An increase in VAT is unacceptable
Last year I listed four conditions for supporting tax rises. The first was the most important:
"Possibilities for spending cuts have been exhausted."
I've just written a piece for Comment is free arguing that in, at least, four areas of public spending the Government has not cut out the fat:
- Most notable is the failure to include the NHS in the pain of repaying Labour's borrowing. If the Coalition adopted the recommendations of the 2020Health think tank they could save £12bn "without stopping a single operation". As Andy Burnham said last week, it is "irresponsible" NOT to include the NHS in the spending restraint. We need frontline services, not the whole bloated NHS budget, protected.
- Another issue is the failure to end the poorly-targeted benefits introduced by Gordon Brown as part of his attempt to create a dependent population, inclined to always vote 'Left'. The Winter Fuel Payment - costing £2.7bn pa - is a good example of this. As Simon Less reminds us today, only 18% of households in receipt of WFP are in fuel poverty.

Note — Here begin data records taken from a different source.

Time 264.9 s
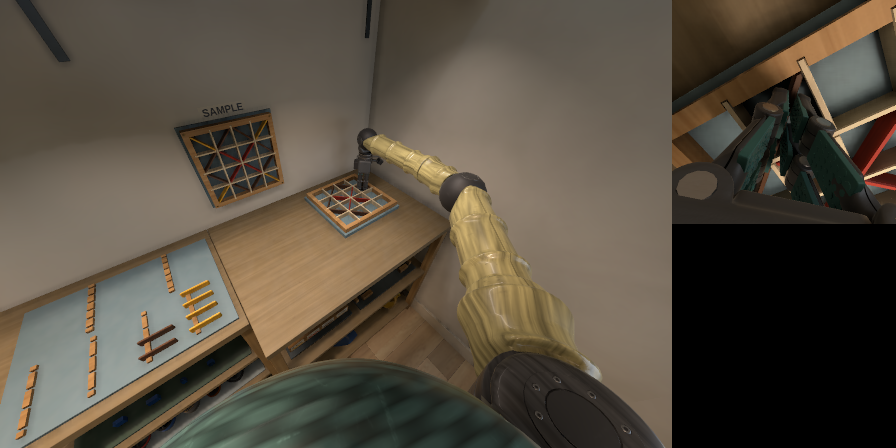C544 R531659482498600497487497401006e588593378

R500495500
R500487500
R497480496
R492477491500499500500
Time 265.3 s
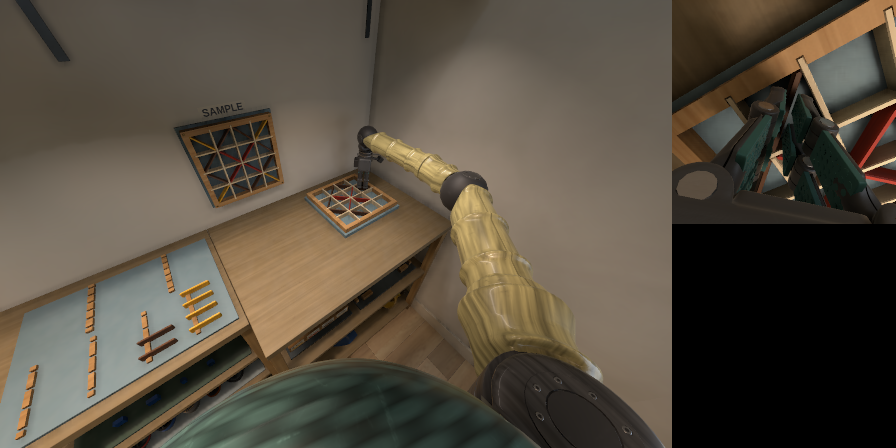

We can't afford it and other benefits that go to the wealthy.
- Then there is the whole Barnett formula. The left-leaning IPPR has described the fact that people in Scotland receive £5,676 per head from the UK taxpayer and people in Wales receive £5,050 per head, compared to the resident of England getting just £4,523 as "inequitable". I can think of stronger words! Why should people in Wales get free NHS prescriptions and Scottish students not pay tuition fees courtesy of English taxpayers? Are we really all in this together? Recent research suggests the extra funding enjoyed by Scotland's NHS, for example, is not producing any benefits to patients. The Tory leadership's pursuit of Scottish, state sector votes should not be at the expense of fairness for England's poorest communities. We need a new UK-wide settlement that targets need more effectively. Unfortunately the Coalition disagrees.
- Fourthly is the net, annual payment of £6bn to £7bn that we make every year to the unaudited EU budget. We learn today from The Telegraph that 1,023 Eurocrats earn bigger salaries than the British Prime Minister. Until the EU gets its house in order we shouldn't be shipping so many pounds to €uroland.
No taxes should go up until spending issues like the above have been addressed. Britain's fundamental problem is its bloated state. We are not under-taxed.
On CentreRight, Matt Sinclair has set out two additional reasons why an increase in VAT would be wrong. First, it hurts the poor most of all and, second, both the Conservatives and the Liberal Democrats said they had "no plans" to increase this tax. At a time when trust in politics is so low we don't need "plans" to emerge tomorrow.